OpenNLP - hosts a variety of java-based NLP tools which perform sentence detection, tokenization, part-of-speech tagging, chunking and parsing, named-entity detection, and co-reference analysis using the Maxent machine learning package.

Stanford Parser and Part-of-Speech (POS) Tagger - Java packages for sentence parsing and part of speech tagging from the Stanford NLP group. It has implementations of probabilistic natural language parsers, both highly optimized PCFG and lexicalized dependency parsers, and a lexicalized PCFG parser. It's has a full GNU GPL license.

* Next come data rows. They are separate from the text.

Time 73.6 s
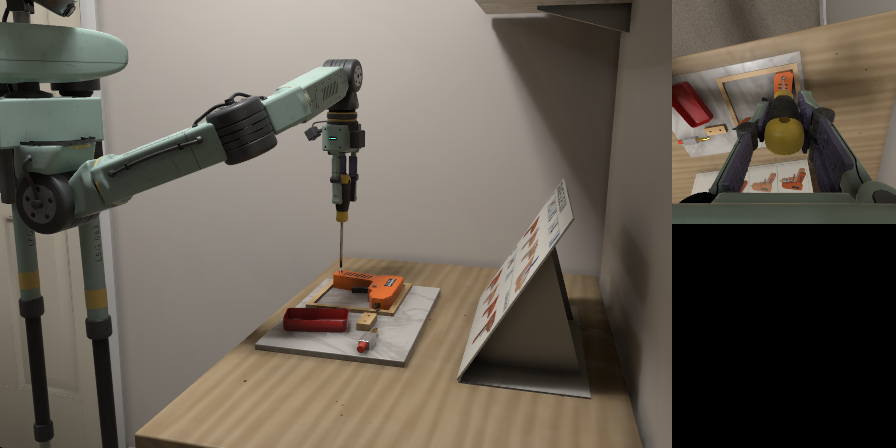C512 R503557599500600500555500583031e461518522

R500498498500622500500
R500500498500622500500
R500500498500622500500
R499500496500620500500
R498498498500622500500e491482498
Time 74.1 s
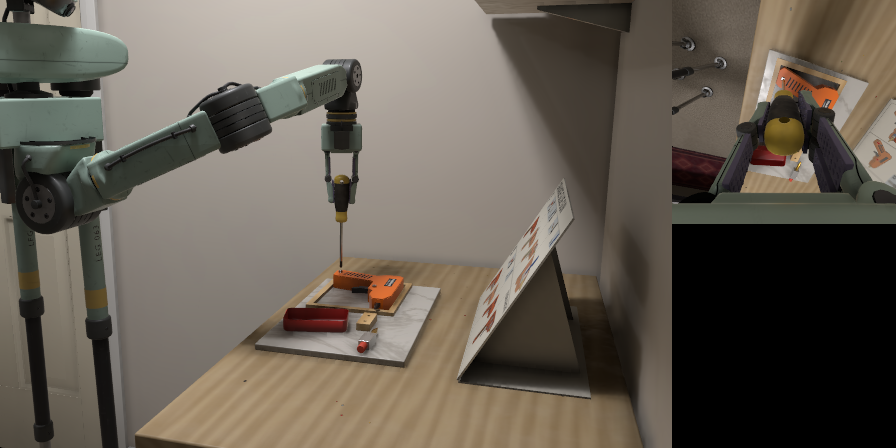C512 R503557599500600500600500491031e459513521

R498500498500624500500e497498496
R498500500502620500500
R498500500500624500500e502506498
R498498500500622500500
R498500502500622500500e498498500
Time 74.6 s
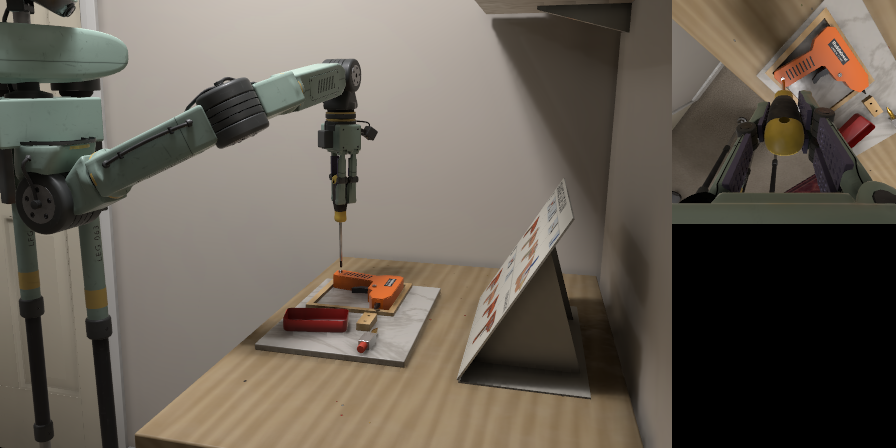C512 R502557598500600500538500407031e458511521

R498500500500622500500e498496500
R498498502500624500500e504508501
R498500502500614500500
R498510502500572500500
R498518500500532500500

OpenFST - A package for manipulating weighted finite state automata. These are often used to represented a probablistic model. They are used to model text for speech recognition, OCR error correction, machine translation, and a variety of other tasks. The library was developed by contributors from Google Research and NYU. It is a C++ library that is meant to be fast and scalable.

NTLK - The natural language toolkit is a tool for teaching and researching classification, clustering, speech tagging and parsing, and more. It contains a set of tutorials and data sets for experimentation. It is written by Steven Bird, from the University of Melbourne.

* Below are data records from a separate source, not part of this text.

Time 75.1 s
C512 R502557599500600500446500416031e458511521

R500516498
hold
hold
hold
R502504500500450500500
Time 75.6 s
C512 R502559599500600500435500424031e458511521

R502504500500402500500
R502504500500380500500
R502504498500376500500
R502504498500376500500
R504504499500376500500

Opinion Finder - A system that performs subjectivity analysis, automatically identifying when opinions, sentiments, speculations and other private states are present in text. Specifically, OpinionFinder aims to identify subjective sentences and to mark various aspects of the subjectivity in these sentences, including the source (holder) of the subjectivity and words that are included in phrases expressing positive or negative sentiments.

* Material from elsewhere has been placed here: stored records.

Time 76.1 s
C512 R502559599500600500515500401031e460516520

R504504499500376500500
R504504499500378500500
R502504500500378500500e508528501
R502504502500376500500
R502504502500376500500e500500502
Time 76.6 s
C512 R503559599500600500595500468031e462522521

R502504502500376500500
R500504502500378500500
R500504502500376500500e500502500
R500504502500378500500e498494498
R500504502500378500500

Tawlk/osae - A python library for sentiment classification on social text. The end-goal is to have a simple library that "just works". It should have an easy barrier to entry and be thoroughly documented. We have acheived best accuracy using stopwords filtering with tweets collected on negwords.txt and poswords.txt

GATE - GATE is over 15 years old and is in active use for all types of computational task involving human language. GATE excels at text analysis of all shapes and sizes. From large corporations to small startups, from €multi-million research consortia to undergraduate projects, our user community is the largest and most diverse of any system of this type, and is spread across all but one of the continents1.

textir - A suite of tools for text and sentiment mining. This includes the ‘mnlm’ function, for sparse multinomial logistic regression, ‘pls’, a concise partial least squares routine, and the ‘topics’ function, for efficient estimation and dimension selection in latent topic models.

NLP Toolsuite - The JULIE Lab here offers a comprehensive NLP tool suite for the application purposes of semantic search, information extraction and text mining. Most of our continuously expanding tool suite is based on machine learning methods and thus is domain- and language independent.

...

On a side note: Would you recommend the twitter streaming or the get API?

As to me, I am a fan of python and java ;)

Thanks a lot for your help!!!

Answer

Paul W picture Paul W · Sep 7, 2012

I'm not sure how much I can help, but I have worked with hand-rolled NLP before. A couple of issues come to mind - not all products are language agnostic (human language that is, not computer language). If you're planning on analysing German tweets, it's going to be important that your selected product is able to handle the German language. Obvious I know, but easy to forget. Then there's the fact that it's twitter where contractions and acronyms abound, and the language structure is constrained by the character limit which means that the grammar won't always match the expected structure of the language.

In English, pulling nouns from a sentence can be simplified somewhat if you ever have to write code of your own. Proper nouns have initial capitals and a string of such words (possibly including "of") is an example of a noun phrase. A word preceeded by "a/an/my/his/hers/the/this/these/those" is going to be either an adjective or a noun. It gets harder after that unfortunately.

There are rules which help identify plurals, but there are also lots of exceptions. I'm talking about English here of course, my very poor spoken German doesn't help me understand that grammar I'm afraid.